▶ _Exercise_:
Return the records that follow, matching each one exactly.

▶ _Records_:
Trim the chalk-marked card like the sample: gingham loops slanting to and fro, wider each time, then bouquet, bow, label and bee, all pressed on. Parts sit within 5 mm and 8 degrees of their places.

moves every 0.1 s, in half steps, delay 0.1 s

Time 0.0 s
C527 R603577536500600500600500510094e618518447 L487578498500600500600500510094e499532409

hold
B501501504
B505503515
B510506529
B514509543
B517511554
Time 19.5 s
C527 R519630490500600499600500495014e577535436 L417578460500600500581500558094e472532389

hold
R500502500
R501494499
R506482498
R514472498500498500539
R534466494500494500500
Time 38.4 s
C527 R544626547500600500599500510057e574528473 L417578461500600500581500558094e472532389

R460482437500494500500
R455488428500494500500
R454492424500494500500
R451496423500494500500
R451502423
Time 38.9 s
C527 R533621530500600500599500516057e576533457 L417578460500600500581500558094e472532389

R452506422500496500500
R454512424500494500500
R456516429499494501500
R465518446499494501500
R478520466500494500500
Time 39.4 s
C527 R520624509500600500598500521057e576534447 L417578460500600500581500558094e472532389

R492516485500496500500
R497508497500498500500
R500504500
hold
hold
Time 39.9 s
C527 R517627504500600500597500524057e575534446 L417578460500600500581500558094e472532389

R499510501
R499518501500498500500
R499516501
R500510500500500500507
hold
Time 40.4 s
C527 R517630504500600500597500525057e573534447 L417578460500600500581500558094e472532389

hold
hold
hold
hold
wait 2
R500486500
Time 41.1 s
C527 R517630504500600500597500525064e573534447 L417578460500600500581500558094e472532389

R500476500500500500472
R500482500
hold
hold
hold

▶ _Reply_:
Trim the chalk-marked card like the sample: gingham loops slanting to and fro, wider each time, then bouquet, bow, label and bee, all pressed on. Parts sit within 5 mm and 8 degrees of their places.

moves every 0.1 s, in half steps, delay 0.1 s

Time 0.0 s
C527 R603577536500600500600500510094e618518447 L487578498500600500600500510094e499532409

hold
B501501504
B505503515
B510506529
B514509543
B517511554
Time 19.5 s
C527 R519630490500600499600500495014e577535436 L417578460500600500581500558094e472532389

hold
R500502500
R501494499
R506482498
R514472498500498500539
R534466494500494500500
Time 38.4 s
C527 R544626547500600500599500510057e574528473 L417578461500600500581500558094e472532389

R460482437500494500500
R455488428500494500500
R454492424500494500500
R451496423500494500500
R451502423
Time 38.9 s
C527 R533621530500600500599500516057e576533457 L417578460500600500581500558094e472532389

R452506422500496500500
R454512424500494500500
R456516429499494501500
R465518446499494501500
R478520466500494500500
Time 39.4 s
C527 R520624509500600500598500521057e576534447 L417578460500600500581500558094e472532389

R492516485500496500500
R497508497500498500500
R500504500
hold
hold
Time 39.9 s
C527 R517627504500600500597500524057e575534446 L417578460500600500581500558094e472532389

R499510501
R499518501500498500500
R499516501
R500510500500500500507
hold
Time 40.4 s
C527 R517630504500600500597500525057e573534447 L417578460500600500581500558094e472532389

hold
hold
hold
hold
wait 2
R500486500
Time 41.1 s
C527 R517630504500600500597500525064e573534447 L417578460500600500581500558094e472532389

R500476500500500500472
R500482500
hold
hold
hold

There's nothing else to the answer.